With Turner on first, Bellinger hits a deep fly to left. The ball is in and out of the glove and over the fence. Turner, freaking out, runs back to first. Bellinger sees it clear the wall and starts trotting. He and Turner pass. They’re both called out. I’ve never seen this and am watching without commentary, but it went from a two-run shot to a DP.
Turner still scored on the play, so it’s an rbi single. Baseball.
Wow, I get it. OK. The Rockies broadcast didn’t catch that run for a few more batters, and they showed two outs. Weird!
Not something anybody would ever anticipate but I THINK they made the correct ruling. Where’s HH or Mark?
Yes, that’s the correct ruling. When a trailing runner passes a preceding runner, the trailing runner is out. The preceding runner advances at his own risk.

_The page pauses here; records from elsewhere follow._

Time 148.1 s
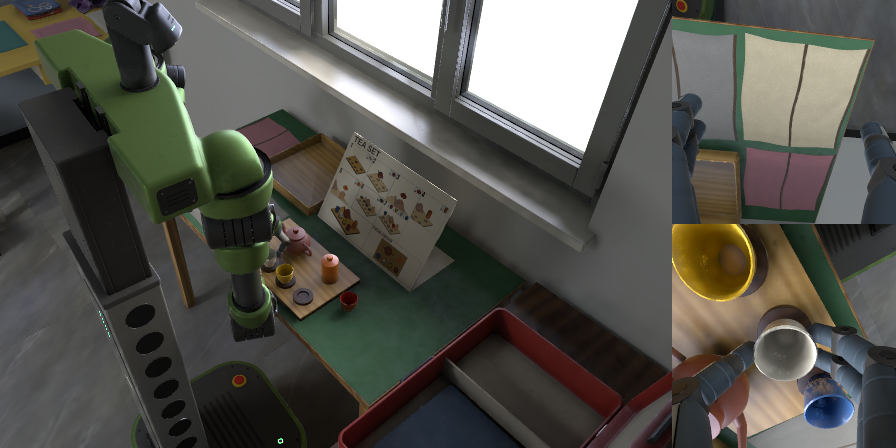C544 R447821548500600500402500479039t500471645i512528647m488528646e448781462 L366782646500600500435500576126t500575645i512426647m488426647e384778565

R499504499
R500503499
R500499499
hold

Note: this is not an appeal. The umpire calls it immediately.
This has happened numerous times in big league games. There is a famous example of this in the 92 World Series where Deion Sanders was the lead runner who retreated back to the 2B bag and was passed by Terry Pendleton. It almost ended up a triple play.
It’s the “Turner scoring” part that has me confused, as he was headed back to 1st. I guess they’re saying that he was past second when the ball came out of the glove and rolled over the fence and out of the park, effectively becoming a rule-book double at that point, and he got two bases from where he was. I guess.
Pretty impressive DP by Rox there to end the top of the 7th.
It was a home run. Both would have scored had Turner not retreated. Turner scores, Bellinger is credited with a single.